Information on how to further customize to modelling of the outputs can be found here.

Select a matching SampleEvaluator

There is one important caveat. Some examples consist of a fixed data set, some are implemented as a Matlab function, others as a C++ executable, etc. When running a different example you have to tell the SUMO Toolbox how the example is implemented so the toolbox knows how to extract data (eg: should it load a data file or should it call a Matlab function). This is done by specifying the correct SampleEvaluator tag. The default SampleEvaluator is:

<SampleEvaluator>matlab</SampleEvaluator>

So this means that the toolbox expects the example you want to run is implemented as a Matlab function. Thus it is no use running an example that is implemented as a static dataset using the 'matlab' or 'local' sample evaluators. Doing this will result in an error. In this case you should use 'scatteredDataset' (or sometimes griddedDataset).

To see how an example is implemented open the XML file inside the example directory and look at the

<Implementation>

tag. To see which SampleEvaluators are available see Config:SampleEvaluator.

Select an appropriate AdaptiveModelBuilder

Also remember that if you switch to a different example you may also have to change the Config:AdaptiveModelBuilder used.
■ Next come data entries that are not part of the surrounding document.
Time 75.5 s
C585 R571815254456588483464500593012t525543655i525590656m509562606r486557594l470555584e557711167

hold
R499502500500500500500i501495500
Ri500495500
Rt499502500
For example, if you are using a spline model (which only works in 2D) and you decide to model a problem with many dimensions (e.g., CompActive or BostonHousing) you will have to switch to a different model type (e.g., any of the SVM or LS-SVM model builders).

Switch off Sample Selection if not needed

If you are modeling a fixed, small size dataset it may make no sense to select samples incrementally. Instead you will probably load all the data at once and only generate models. See Adaptive_Modeling_Mode for how to do this.

Finally the question may remain, what settings should I use for my problem? Well there is no best answer to this question, see General_guidelines.

Running different configuration files

If you just type "go" the SUMO-Toolbox will run using the configuration options in default.xml. However you may want to make a copy of default.xml and play around with that, leaving your original default.xml intact. So the question is, how do you run that file? Lets say your copy is called MyConfigFile.xml. In order to tell SUMO to run that file you would type:

go('/path/to/MyConfigFile.xml')

The path can be an absolute path, or a path relative to the SUMO Toolbox root directory. To see what other options you have when running go type help go.

Remember to always run go from the toolbox root directory.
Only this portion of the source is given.